Molecular Genetics Research Group (GENMOL), Universidad de Antioquia, Medellín, Colombia.
Research Division, Dynamical Business & Science Society - DBSS International SAS, Bogotá, Colombia.
Biochem Genet. 2024 Feb;62(1):352-370. doi: 10.1007/s10528-023-10426-5. Epub 2023 Jun 22.
Malignant pleural mesothelioma (MPM) is a rare and aggressive neoplasm of the pleural tissue that lines the lungs and is mainly associated with long latency from asbestos exposure. This tumor has no effective therapeutic opportunities nowadays and has a very low five-year survival rate. In this sense, identifying molecular events that trigger the development and progression of this tumor is highly important to establish new and potentially effective treatments. We conducted a meta-analysis of genome-wide expression studies publicly available at the Gene Expression Omnibus (GEO) and ArrayExpress databases. The differentially expressed genes (DEGs) were identified, and we performed functional enrichment analysis and protein-protein interaction networks (PPINs) to gain insight into the biological mechanisms underlying these genes. Additionally, we constructed survival prediction models for selected DEGs and predicted the minimum drug inhibition concentration of anticancer drugs for MPM. In total, 115 MPM tumor transcriptomes and 26 pleural tissue controls were analyzed. We identified 1046 upregulated DEGs in the MPM samples. Cellular signaling categories in tumor samples were associated with the TNF, PI3K-Akt, and AMPK pathways. The inflammatory response, regulation of cell migration, and regulation of angiogenesis were overrepresented biological processes. Expression of SOX17 and TACC1 were associated with reduced survival rates. This meta-analysis identified a list of DEGs in MPM tumors, cancer-related signaling pathways, and biological processes that were overrepresented in MPM samples. Some therapeutic targets to treat MPM are suggested, and the prognostic potential of key genes is shown.

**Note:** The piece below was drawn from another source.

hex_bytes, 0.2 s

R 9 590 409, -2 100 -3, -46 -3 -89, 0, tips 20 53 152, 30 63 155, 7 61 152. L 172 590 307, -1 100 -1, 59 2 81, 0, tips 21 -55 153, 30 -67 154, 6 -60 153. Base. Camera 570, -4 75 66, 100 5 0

恶性胸膜间皮瘤(MPM)是一种罕见且侵袭性的胸膜组织肿瘤,主要与石棉暴露的长潜伏期有关。目前,这种肿瘤没有有效的治疗机会,五年生存率非常低。因此,识别引发这种肿瘤发生和发展的分子事件对于建立新的、有潜在疗效的治疗方法非常重要。我们对基因表达综合数据库(GEO)和 ArrayExpress 数据库中公开的全基因组表达研究进行了荟萃分析。鉴定出差异表达基因(DEGs),并进行功能富集分析和蛋白质-蛋白质相互作用网络(PPINs)分析,以深入了解这些基因背后的生物学机制。此外,我们还为选定的 DEGs 构建了生存预测模型,并预测了 MPM 的抗癌药物最小抑制浓度。共分析了 115 个 MPM 肿瘤转录组和 26 个胸膜组织对照。我们在 MPM 样本中鉴定出 1046 个上调的 DEGs。肿瘤样本中的细胞信号转导类别与 TNF、PI3K-Akt 和 AMPK 途径有关。炎症反应、细胞迁移调节和血管生成调节是过度表达的生物学过程。SOX17 和 TACC1 的表达与降低的生存率相关。这项荟萃分析确定了 MPM 肿瘤、癌症相关信号通路和过度表达的生物学过程中的 DEG 列表。提出了一些治疗 MPM 的治疗靶点,并展示了关键基因的预后潜力。